Hackathon

Welcome back to my blog, where I will be summarising the events that has happened during the hackathon. For the first day, we were all seated at Blk 27 Level 5, or as we NP ICT Students know as the Grasspatch, where we are welcomed to the hackathon. There we also see our Director of School of ICT (Dr Joel Yang), who was our WEB lecturer last semester. After this, we headed back to our brainstorming room, where I drew the overall diagram of the project (consisting of the gantry, Raspberry Pi, Speaker, Web Instance, and Tableau at the data analyst end). After this, I went to work, while my other group members handled the other aspects of the project (from command line Python console, for DB Administration, to generating data for the database), I worked on the main aspect of the system, the Raspberry Pi, on the day itself. I started with loading a Pi OS Lite image onto the Raspberry Pi's Micro SD Card, unfortunately I had brought a slower USB SD card reader and it took a few times, I had went through some issues where the Pi was unable to connect to my WiFi hotspot, and had trouble with the Raspberry Pi Imager, after a few write attempts (due to thinking it may have not received the WiFi credentials correctly), I dug through my bag and found an ESP32 development board, which contained a USB to UART adapter onboard, I used the Jumper Wire to short the RST (Reset) pin to GND (Ground) to force the Microcontroller into a RESET state, allowing me to use the ESP32 as a simple UART adapter to talk to the Raspberry Pi. This allowed me to configure the Pi enough for an sudo apt update && sudo apt upgrade, after that I managed to use my RFID module (small one, since AIDC did not provide any hardware), LM386 Operational Amplifer, 3.7v Lithum Polymer Battery, Speaker, and HuskeyLens (ML detection of face) (Thanks again Mr Ben). I was able to configure it to work properly and all parts of the project worked independently. This completed Objectives 1, 5, 6, "Get Pi up", "Connect components together" and "Updates!!!" (Updates to the Pi) respectively. After the first day, I went back to home, and sketched out the circuit diagram below (3rd picture). Where I placed the components onto the perfboard, integrating the speaker amplifier, card reader onto a singular board, connected via Jumper Cables. (End product on the last picture) (Took me a couple of hours).

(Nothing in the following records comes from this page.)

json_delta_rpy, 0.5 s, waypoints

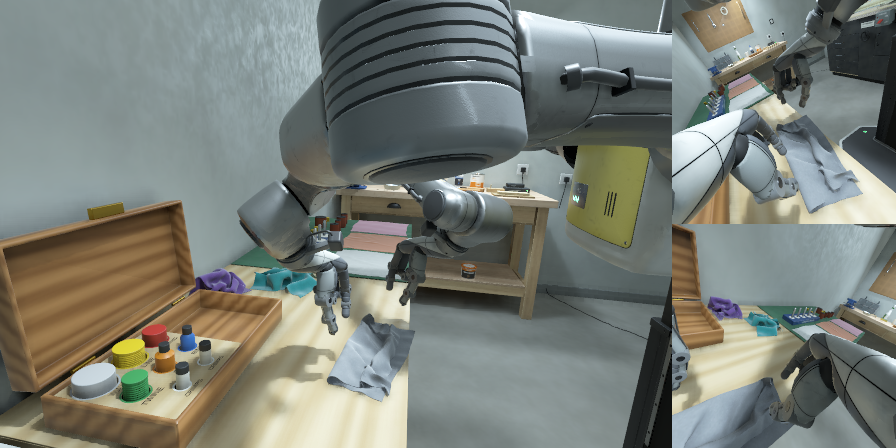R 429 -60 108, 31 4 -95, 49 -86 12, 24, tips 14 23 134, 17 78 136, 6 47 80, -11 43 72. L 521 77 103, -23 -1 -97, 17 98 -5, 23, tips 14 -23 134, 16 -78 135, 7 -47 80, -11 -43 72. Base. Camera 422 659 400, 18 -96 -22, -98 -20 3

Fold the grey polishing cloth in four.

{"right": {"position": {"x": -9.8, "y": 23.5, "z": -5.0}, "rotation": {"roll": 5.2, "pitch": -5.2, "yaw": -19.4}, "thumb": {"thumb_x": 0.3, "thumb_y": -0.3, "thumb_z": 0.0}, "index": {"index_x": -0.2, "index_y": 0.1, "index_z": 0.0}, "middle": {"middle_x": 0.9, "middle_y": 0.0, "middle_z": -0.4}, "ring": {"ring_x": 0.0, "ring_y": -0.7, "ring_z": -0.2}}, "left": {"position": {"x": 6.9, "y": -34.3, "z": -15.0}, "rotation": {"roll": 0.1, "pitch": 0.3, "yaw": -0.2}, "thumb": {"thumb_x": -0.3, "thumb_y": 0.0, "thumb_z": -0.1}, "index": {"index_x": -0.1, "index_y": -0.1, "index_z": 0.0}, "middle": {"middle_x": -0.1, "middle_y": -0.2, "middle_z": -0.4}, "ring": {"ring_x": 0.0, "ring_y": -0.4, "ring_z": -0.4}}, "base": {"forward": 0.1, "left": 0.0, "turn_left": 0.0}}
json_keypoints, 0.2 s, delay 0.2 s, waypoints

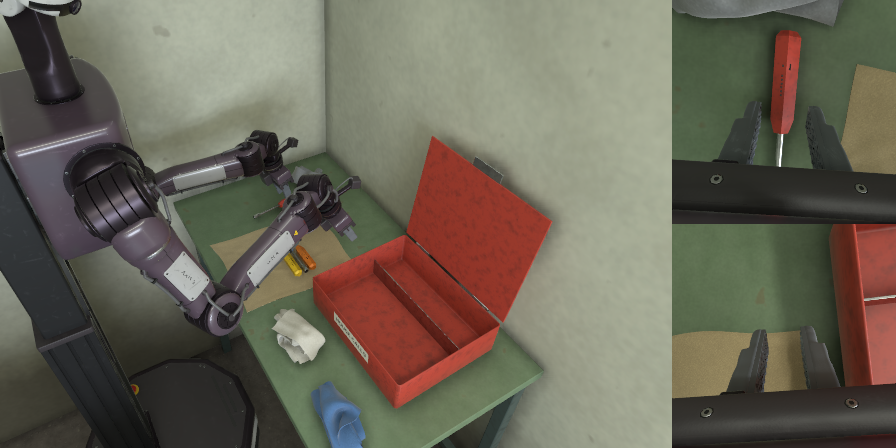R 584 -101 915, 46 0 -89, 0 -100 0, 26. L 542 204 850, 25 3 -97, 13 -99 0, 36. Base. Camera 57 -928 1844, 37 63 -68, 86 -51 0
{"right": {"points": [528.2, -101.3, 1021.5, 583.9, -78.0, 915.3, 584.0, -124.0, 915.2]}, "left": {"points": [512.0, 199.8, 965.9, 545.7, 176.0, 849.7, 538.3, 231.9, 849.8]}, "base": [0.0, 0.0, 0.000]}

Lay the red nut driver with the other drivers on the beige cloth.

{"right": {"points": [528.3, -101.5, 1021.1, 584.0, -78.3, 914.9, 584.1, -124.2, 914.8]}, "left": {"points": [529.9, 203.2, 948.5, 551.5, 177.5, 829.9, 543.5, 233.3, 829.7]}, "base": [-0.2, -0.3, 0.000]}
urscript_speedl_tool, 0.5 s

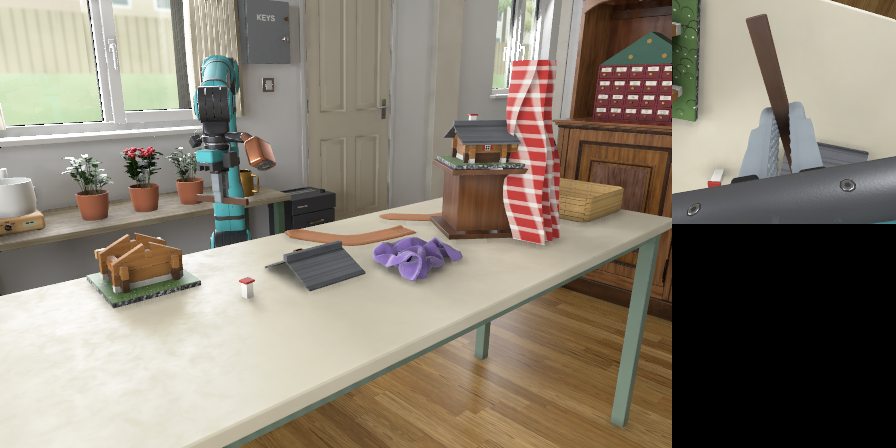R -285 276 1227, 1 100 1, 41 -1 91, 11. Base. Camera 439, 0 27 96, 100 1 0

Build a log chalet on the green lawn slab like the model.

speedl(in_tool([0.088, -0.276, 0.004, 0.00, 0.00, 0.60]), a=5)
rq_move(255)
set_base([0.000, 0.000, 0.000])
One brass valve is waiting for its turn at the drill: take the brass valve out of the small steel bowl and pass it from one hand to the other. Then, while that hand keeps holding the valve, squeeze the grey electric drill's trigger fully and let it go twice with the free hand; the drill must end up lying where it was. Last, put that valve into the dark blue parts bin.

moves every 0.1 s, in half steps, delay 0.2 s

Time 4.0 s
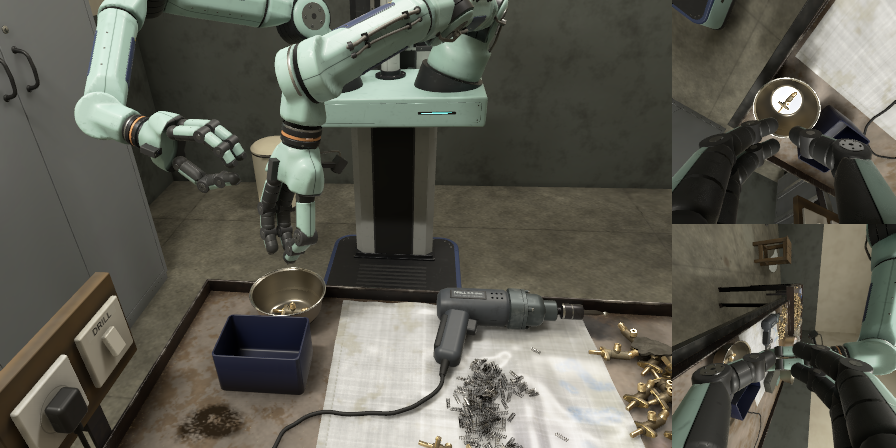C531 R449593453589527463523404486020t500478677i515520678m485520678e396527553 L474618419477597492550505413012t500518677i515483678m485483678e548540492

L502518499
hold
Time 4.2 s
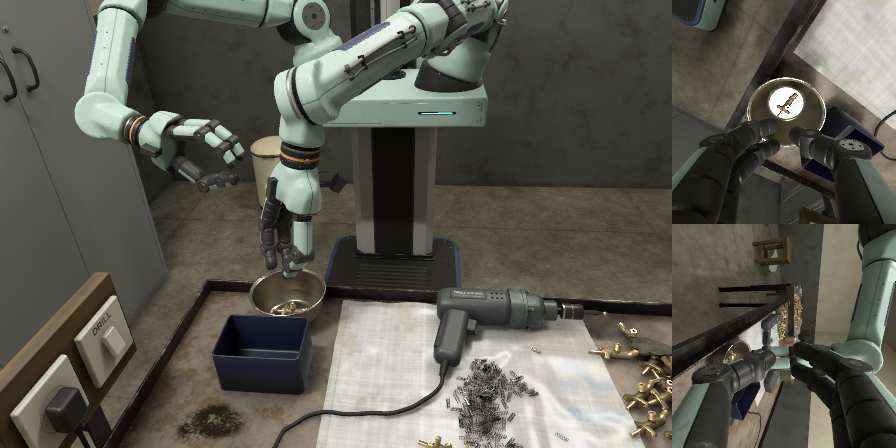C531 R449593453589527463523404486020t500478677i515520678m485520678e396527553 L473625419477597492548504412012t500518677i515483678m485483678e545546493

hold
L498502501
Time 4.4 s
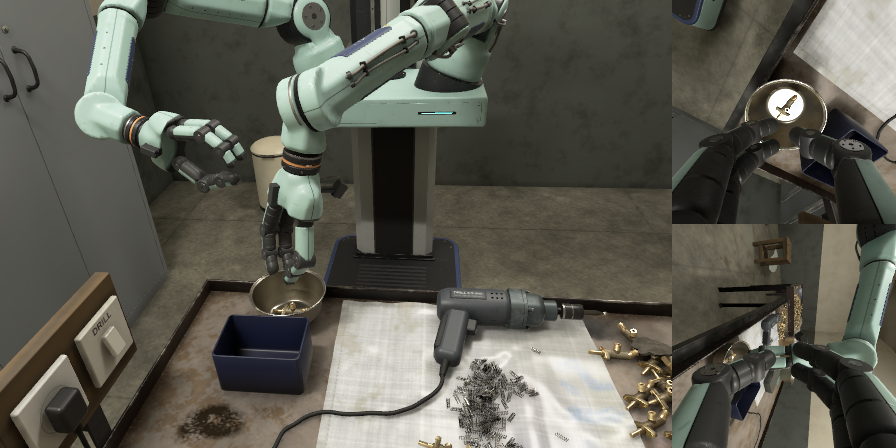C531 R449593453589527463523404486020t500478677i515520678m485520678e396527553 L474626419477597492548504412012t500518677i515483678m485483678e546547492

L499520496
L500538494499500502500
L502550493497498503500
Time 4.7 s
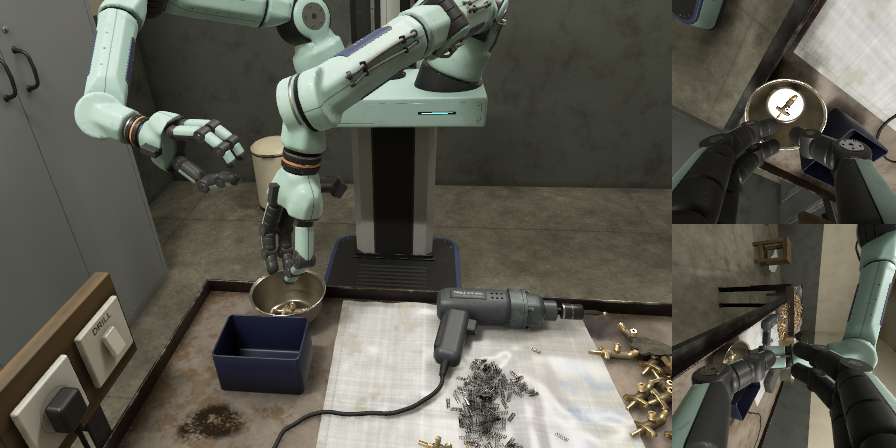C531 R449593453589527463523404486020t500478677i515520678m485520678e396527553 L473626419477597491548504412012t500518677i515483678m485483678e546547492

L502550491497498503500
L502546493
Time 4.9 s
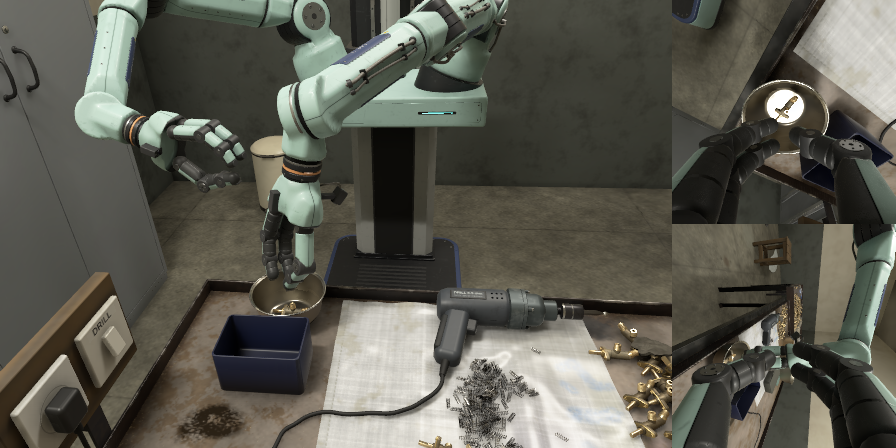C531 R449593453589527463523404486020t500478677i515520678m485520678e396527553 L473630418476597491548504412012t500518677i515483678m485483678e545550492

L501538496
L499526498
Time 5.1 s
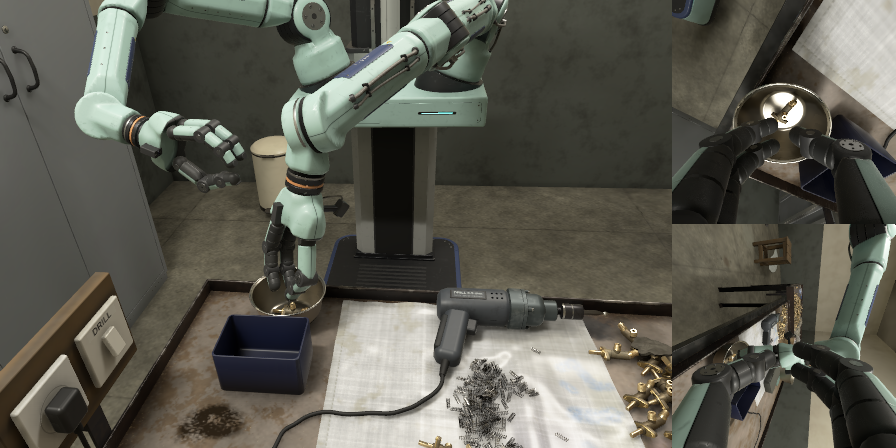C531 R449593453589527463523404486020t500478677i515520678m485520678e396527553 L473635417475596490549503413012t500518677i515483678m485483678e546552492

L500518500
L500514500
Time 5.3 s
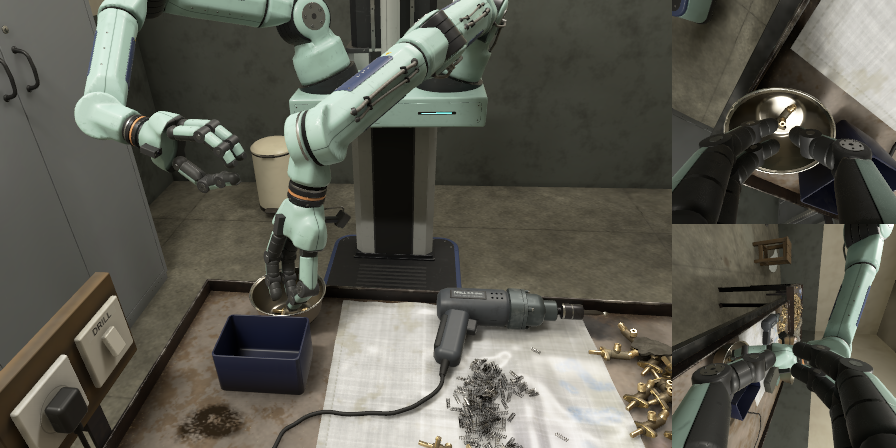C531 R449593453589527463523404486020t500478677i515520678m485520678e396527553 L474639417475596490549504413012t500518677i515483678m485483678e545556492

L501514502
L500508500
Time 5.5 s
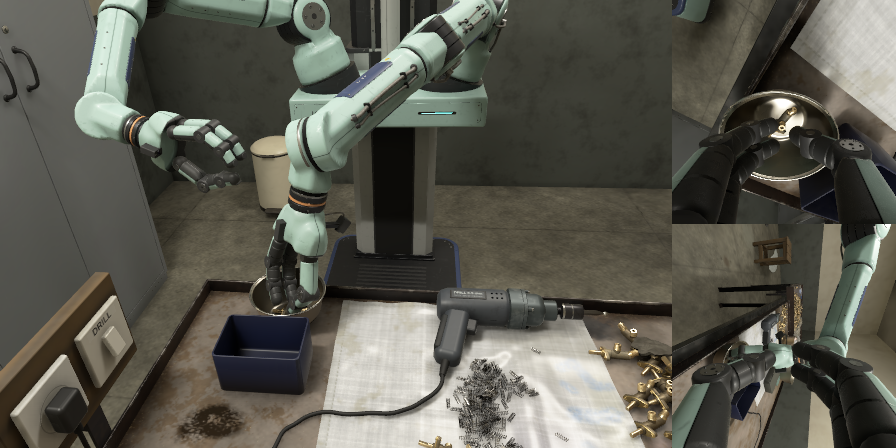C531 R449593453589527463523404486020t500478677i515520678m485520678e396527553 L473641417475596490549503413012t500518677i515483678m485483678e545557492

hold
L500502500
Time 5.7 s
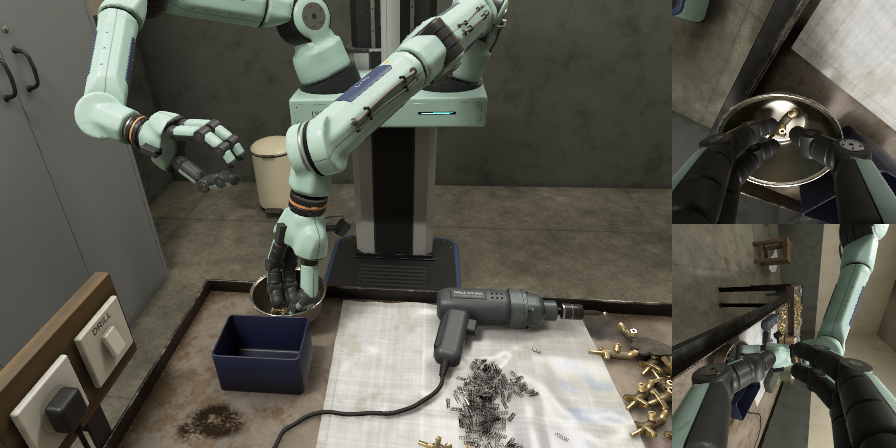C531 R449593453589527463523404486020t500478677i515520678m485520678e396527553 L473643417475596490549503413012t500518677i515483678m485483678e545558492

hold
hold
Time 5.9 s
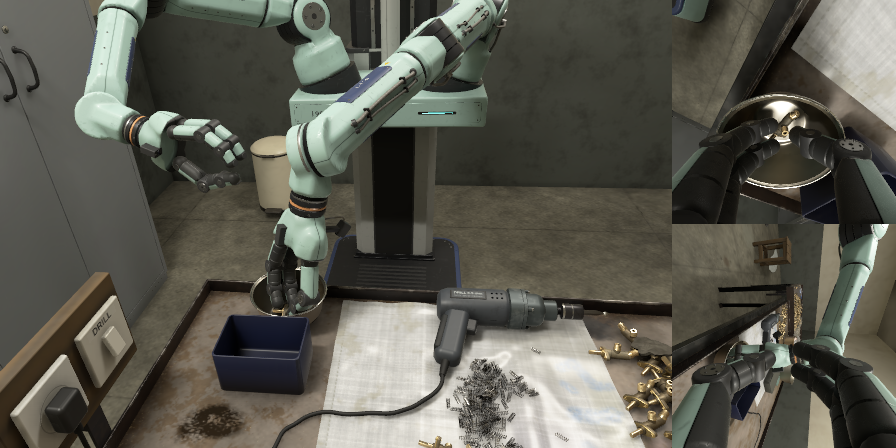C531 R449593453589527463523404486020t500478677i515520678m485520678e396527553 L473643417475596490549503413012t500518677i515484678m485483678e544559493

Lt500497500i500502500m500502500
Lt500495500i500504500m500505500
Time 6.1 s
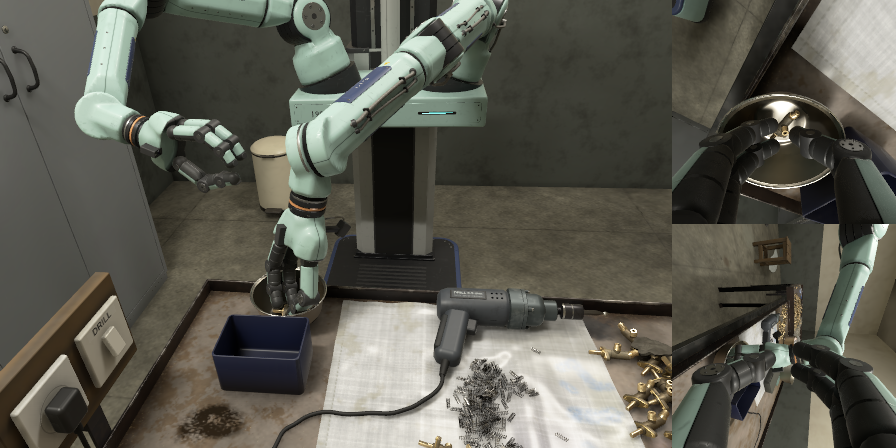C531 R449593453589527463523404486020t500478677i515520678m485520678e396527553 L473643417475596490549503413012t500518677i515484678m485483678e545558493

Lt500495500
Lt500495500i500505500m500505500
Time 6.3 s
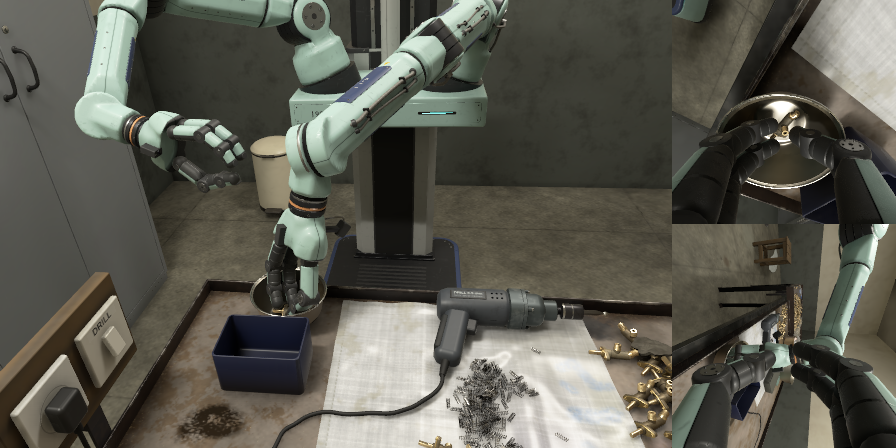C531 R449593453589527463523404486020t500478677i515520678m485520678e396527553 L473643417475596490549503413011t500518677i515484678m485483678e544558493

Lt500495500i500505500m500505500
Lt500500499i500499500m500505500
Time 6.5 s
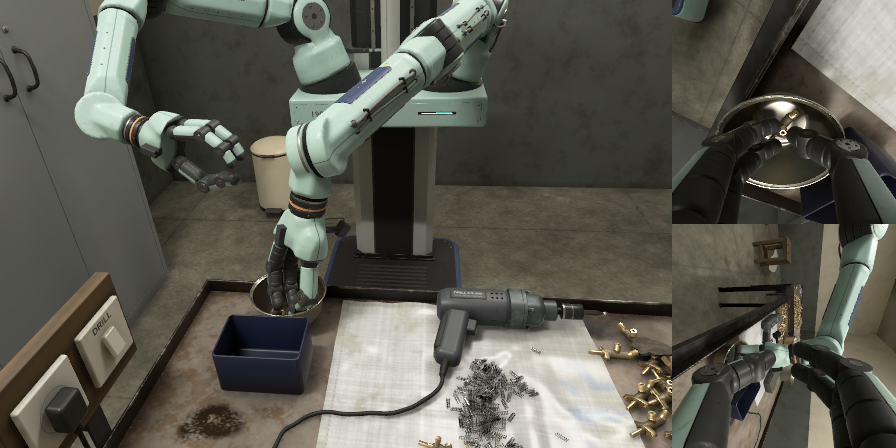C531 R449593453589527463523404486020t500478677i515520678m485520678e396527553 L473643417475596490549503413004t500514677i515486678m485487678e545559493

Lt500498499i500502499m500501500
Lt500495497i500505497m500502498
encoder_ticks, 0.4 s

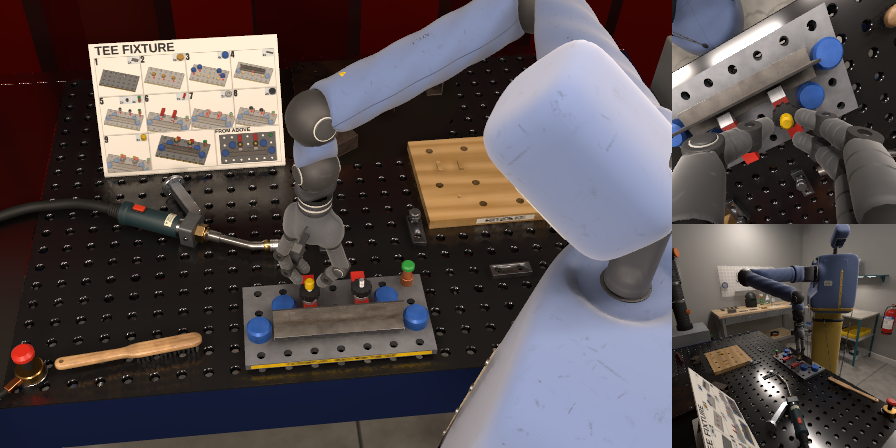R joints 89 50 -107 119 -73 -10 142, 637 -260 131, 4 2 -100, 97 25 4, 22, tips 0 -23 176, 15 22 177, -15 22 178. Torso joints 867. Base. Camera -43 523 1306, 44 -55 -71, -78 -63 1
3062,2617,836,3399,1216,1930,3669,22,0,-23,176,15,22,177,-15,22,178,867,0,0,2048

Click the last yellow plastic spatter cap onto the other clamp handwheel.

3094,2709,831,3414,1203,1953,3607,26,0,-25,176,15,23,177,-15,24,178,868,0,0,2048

Each component used a different protocol to communicate to the Raspberry Pi.

Unfortunately, when it came to testing on Hackathon Day 2, the Speaker did work as expected, but the RFID reader did not work with the test program, I had anticipated some troubleshooting was required, so I brought my Multi-meter along, which using it's continuity test function, shown that a small solder bridge had formed between MOSI (Master Out Slave In) pin and GND (Ground) during soldering, inhibiting the RFID reader's functionality. Since it was quite a small solder bridge, I managed to "flick" it off using a small tweezer. Allowing the project to work as expected.

I had previously discovered that the RFID card has a unique ID, which is an integer, and the HuskeyLens has a small Database of faces in the memory of the device, which will output an ID, thus, we also added these 2 columns in the SQL Database (after discussion with my teammates). This will help my application to detect which employee entered the building with a sort of "Two-Factor Authentication".

Since AIDC had not provided us with any Cloud Instances, we could not integrate the HTTP requests properly in our End-Device, therefore I resorted to use a small SQLite database, which is replicating the actual schema of the database that will be placed in production, and manually used SELECT and INSERT INTO commands to write to the Database, for the Demo of the project on day 3.

In addition ot the "Hello {name}" speech when clocking in, I also made use of the Shift Table, which also lets the employee know if he/she is Late or Early for work.

For the explaination of the code, the main script continously queries the I2C bus for the HuskeyLens, and asks if it has any recognised faces in its current frame, if there is, get the FaceID of the person and send it into Python, then it queries the database via SELECT RfidID FROM Employee WHERE FaceID = ?, which means it will acquire the RFID ID number of the employee, when the employee taps his/her card at this point, it will compare the CardID of the card at the reader, to the database, if it is the same, it will fetch the employee's name and EmployeeID via SELECT * FROM Employee WHERE RfidID = ?. It will also check how many records are present under the employee's name, if the number of records are even, the employee is entering, else he/she is leaving, and will fetch the employee's Shift via SELECT ShiftIn, ShiftOut FROM Shift WHERE ShiftID = ?, and will compare the current time and either ShiftIn/Out depending on whether entry or exit, and will tell you whether, you are early/late for work, knocking off early/late and will insert record into database via INSERT INTO Record (EmployeeID, TimeIn) VALUES (?,?).

Lastly, our team worked on the PowerPoint slides, which we used to present to AIDC about our solution, with some practical Demo that we used to prove our prototype worked as expected.

EDIT: In the break period, we will be working more on cloud end, PHP for API to Pi, and ASP.NET Core for the Admin Panel.